電影《消失的她》純愛和理性算計之外,愛情還剩什么
與對女性角色的薄弱想象一脈相承,電影對于愛情的刻畫也相當淺薄、非此即彼。影片前半部分,何非追求木子的情節可謂“純愛”:作為潛水教練的何非邀請木子一起去海底看星空,采取微信轟炸直到對方被打動。謎底最后才漸次揭曉,原來鍥而不舍的追求只是因為看上了木子繼承的巨額財產,“去海底看星空”則變成一句不祥的預言——何非正是在泰國海底潛水時借機殺害木子的。似乎在主創眼中,愛情關系有且僅有兩種可能,要么是冰冷的算計,要么是濾鏡滿滿的幸福,且后者極有可能只是虛假幻夢。這一邏輯延續到了后續的宣發和觀眾回應中,熱搜詞條寫著“戀愛腦必看”,抖音視頻下方則出現了不少反串評論,稱本片是“絕世小甜劇”,朱一龍是“絕世好男人”。
搖擺于“清醒”與“戀愛腦“之間,這似乎已經是年輕人的某種常態,《消失的她》正迎合了這一點。這一狀態也體現出社會學家伊娃·易洛思在著作《冷親密》中命名的“情感資本主義”,在今天,情感成為可被評估、檢查和量化的實體。
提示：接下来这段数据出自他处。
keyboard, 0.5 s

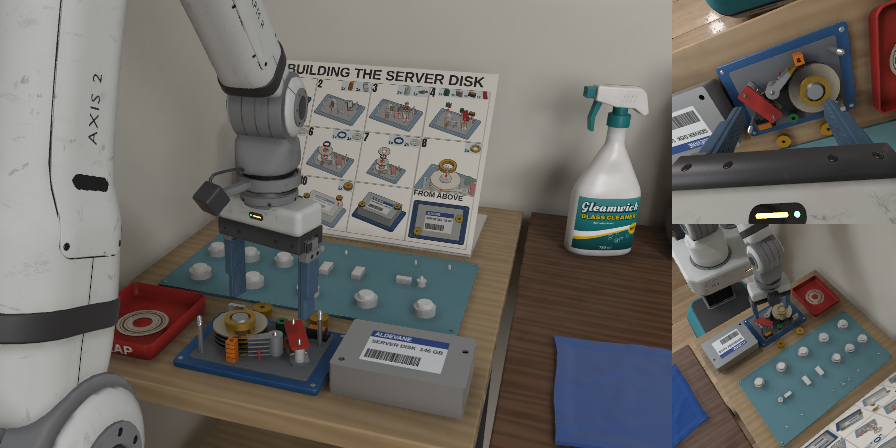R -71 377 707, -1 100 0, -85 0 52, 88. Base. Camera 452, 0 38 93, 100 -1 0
重點在于,它“促成了一個痛苦的自我,一個由心理缺陷來定義身份的自我,它需要通過不斷的自我改變的命令,才能被重新納入市場之中”。于是,我們越來越割裂超理性世界和私人世界的聯系,而后者越來越被自我制造的幻想支配。易洛思繼而提到,幻想從未像如今這樣豐富和多元,但它們可能因為逐漸與現實脫節而變得軟弱無力。
值得注意的是,“自我理性化”與“自我制造的幻想”看似相反,實則一體兩面——正因為現實中的感情充滿算計,所以要逃遁到戀愛幻想之中。從觀眾的微博評論中經常可見這樣的句式:“看完《消失的她》,獎勵自己再看兩集純愛開心一下吧。”
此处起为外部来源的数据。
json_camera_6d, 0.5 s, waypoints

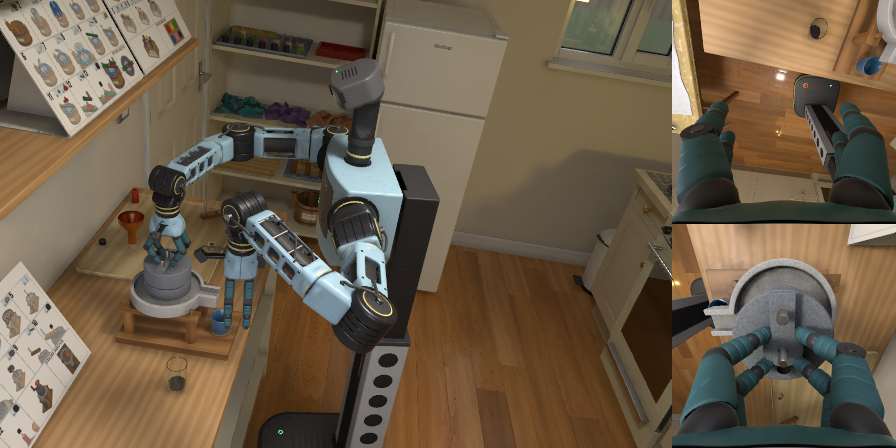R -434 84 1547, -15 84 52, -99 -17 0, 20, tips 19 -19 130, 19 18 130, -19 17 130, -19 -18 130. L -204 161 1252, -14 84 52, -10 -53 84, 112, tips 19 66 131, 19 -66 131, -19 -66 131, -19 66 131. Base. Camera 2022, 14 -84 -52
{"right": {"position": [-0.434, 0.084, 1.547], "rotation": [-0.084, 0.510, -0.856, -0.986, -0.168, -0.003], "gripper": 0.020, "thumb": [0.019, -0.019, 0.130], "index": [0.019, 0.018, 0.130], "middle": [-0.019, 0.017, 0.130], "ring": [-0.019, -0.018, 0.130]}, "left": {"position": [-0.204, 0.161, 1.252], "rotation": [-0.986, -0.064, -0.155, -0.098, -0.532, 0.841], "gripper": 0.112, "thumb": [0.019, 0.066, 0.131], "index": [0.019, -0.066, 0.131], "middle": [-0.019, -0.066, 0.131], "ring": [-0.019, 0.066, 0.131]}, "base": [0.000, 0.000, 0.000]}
這部影片的原型之一是“泰國墜崖孕婦”事件,實際上具有很強的議題性,然而影片試圖激起的情緒卻是值得懷疑的,它雖然有可能讓女性一定程度上提高警惕、避免此類事件,卻又挖空了事件的核心。因為問題的關鍵并非女性是否“戀愛腦”,而是父權既得利益者的掠奪與盤剝使女性不得不轉向自保,這種被掠奪的狀況卻是很難通過女性一己之力的權衡利弊就得到改變的。
電影《消失的她》引人思考的女性角色應該是怎樣的
如上文所述,《消失的她》對女性發聲更像是淺顯而迎合流行情緒的口號,片中的女性是完全可以理解也完全正義的符號,她們為懲罰“渣男”而生,別無其他目的。另一方面,電影中厭女的視線無處不在,所以就出現了假木子這樣有些割裂的角色——既是好人,又是個美麗“壞”女人。不如說,這種不愿直視女性真實樣貌的做法本身就是極為厭女的。
如果要在電影中真正顛覆男性的固有言說,創作者應當注意女性處境的復雜性,這一處境并不發生在《消失的她》那樣密閉架空的孤島上,而與階層等問題緊密交叉。比如在2022年的韓國電影《下一個素熙》中,家境普通的素熙在與女性好友發生口角時會被刻薄地評價,做接線客服的她只是個“天天挨罵的死丫頭”;公司內部暴力壓榨素熙的人,并不是她的男上司(他反而具有一些溫情和正義感),而恰恰是后來的女上司,她無情地辱罵素熙討要應得的實習報酬是因為“太窮”,這成為了把素熙逼上自殺道路的最后一根稻草。播客“反派影評”指出,這正是《下一個素熙》導演鄭朱莉的犀利與深刻之處,由于女性在父權社會中往往被認為是軟弱的,所以必須展現出更強硬的姿態,這使得女性之間的互害一覽無遺。
海德薇格的結論是,我們必須不斷地創造出不能被輕易理解的女性角色,比如電影《珀爾》中那個打破純潔女性與暴女界限的女孩,她是飽受母親折磨的純真乖乖女,但下一秒就拿著鵝去喂鱷魚,心懷不滿地大開殺戒。海德薇格認為,這些行為都沒有清晰的可以被道德化的動機,也沒有懺悔和愧疚。珀爾的行為雖然古怪,卻并非全然不可理解,她喚起了觀眾的諸多共情——比如因被禁錮在農場中無法實現夢想的感受,以及妯娌被選中參加舞蹈表演時的嫉妒。
影片的優秀正說明,對于女性的理解與支持從來不是輕而易舉之事,而是曲徑通幽的,這需要創作者真誠面對女性幽微的內心。唯其如此,那個“消失的她”才不再是空洞的想象,而可以有著具體、豐盈的內容。